So the Shermans have four children, and they have all
got their own sort of individual stories about their relationship
(29:12):
with their parents and their parents' money. Can you just
talk us through the four kids and sort of at
the time of Barry and Honey's death, while some of
them perhaps have been considered as potential suspects.
Speaker 2 (29:25):
Yeah, So the first child Blarren is Lauren in the
nineteen seventies, and Lauren is the only one who is
a biological child of both Barry and Honey. Honey had
a series of miscarriages leading up to Lauren's birth and after,
and so they made the determination that they would try surrogacy,
which was quite new to Canada in the late seventies
(29:47):
early eighties. Bury, through some lawyer, I think, found three
different women in the United States, three different states, and
those are the mothers. I don't know who they are.
There's a lot of tension over the years between Honey
and her kids, and they would say to her very
meanly at times, you're not our mother, and in three
(30:09):
of them that was the truth. Biologically, the pecking order
in the family was Barry first, the four kids, and
then Honey, and so the kids all got different money.
The two eldest, Lauren and Jonathan, got more than the
two youngest. One of the two youngest doesn't have a
(30:31):
great interest in money. The other one probably would have
liked to get some more. One of the sisters and
this has caused a big rift in the family Alexandra.
She has told police that she believes her brother, Jonathan
is somehow involved. Jonathan's an interesting gentleman. At the time,
he was thirty five when this happened. He was the
(30:53):
only one of the Shermans that had an interest in business.
He did not want to work in the pharmaceutical business.
He wanted to have his own business, and he chose
the personal self storage industry. He has a company called
Green Storage and Barry we call the Bank of Barry.
What I've heard is called the Bank of Berry funded
him well over one hundred million dollars over the years.
(31:16):
And these storage companies are you see them around Ontario.
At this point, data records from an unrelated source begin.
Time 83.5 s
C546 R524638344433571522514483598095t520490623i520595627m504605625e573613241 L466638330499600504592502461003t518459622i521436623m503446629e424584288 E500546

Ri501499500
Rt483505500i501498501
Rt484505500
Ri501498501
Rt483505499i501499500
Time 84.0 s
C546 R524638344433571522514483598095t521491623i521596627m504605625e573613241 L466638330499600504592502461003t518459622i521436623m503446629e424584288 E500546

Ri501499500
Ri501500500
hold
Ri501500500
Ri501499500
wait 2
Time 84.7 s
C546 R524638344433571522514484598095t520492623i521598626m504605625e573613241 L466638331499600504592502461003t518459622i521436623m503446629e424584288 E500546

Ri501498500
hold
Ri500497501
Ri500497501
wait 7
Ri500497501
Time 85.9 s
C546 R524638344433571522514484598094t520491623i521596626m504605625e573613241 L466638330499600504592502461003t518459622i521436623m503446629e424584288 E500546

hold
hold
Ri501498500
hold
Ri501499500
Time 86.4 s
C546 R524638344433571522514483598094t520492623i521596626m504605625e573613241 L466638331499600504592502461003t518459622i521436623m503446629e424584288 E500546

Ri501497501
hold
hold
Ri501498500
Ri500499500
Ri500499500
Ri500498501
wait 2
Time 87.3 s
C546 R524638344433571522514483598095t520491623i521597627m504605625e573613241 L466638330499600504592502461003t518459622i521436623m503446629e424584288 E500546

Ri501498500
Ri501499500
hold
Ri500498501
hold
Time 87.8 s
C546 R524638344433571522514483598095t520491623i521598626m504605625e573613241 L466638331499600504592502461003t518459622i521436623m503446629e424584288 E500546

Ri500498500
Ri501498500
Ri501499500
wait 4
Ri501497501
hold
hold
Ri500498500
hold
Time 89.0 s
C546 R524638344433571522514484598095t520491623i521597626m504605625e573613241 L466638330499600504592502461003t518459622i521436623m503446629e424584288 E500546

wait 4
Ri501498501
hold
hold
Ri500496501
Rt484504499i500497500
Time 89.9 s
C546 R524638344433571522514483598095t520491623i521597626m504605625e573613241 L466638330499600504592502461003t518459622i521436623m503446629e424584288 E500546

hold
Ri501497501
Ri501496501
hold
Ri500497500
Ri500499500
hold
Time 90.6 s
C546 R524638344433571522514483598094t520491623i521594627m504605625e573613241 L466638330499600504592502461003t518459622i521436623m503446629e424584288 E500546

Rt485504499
A couple in Toronto and good real estate. I think
it's possible he's just assembling these four real estate anyways,
But a year into the murder investigation, his sister Alexandra
tells police that she thinks her brothers involved, and I
(31:37):
end up going to interview Jonathan one day. It was
one of the more interesting interviews of my forty year career.
We met in a garage north of Toronto during the pandemic,
unheated garage. It was in the middle of the winter,
freezing cool. And one of the things he provided me
(31:58):
is something that might explain why somebody would think that
he is the murder. It's a series of emails he
had with his dad, Barry, just leading up to the murders.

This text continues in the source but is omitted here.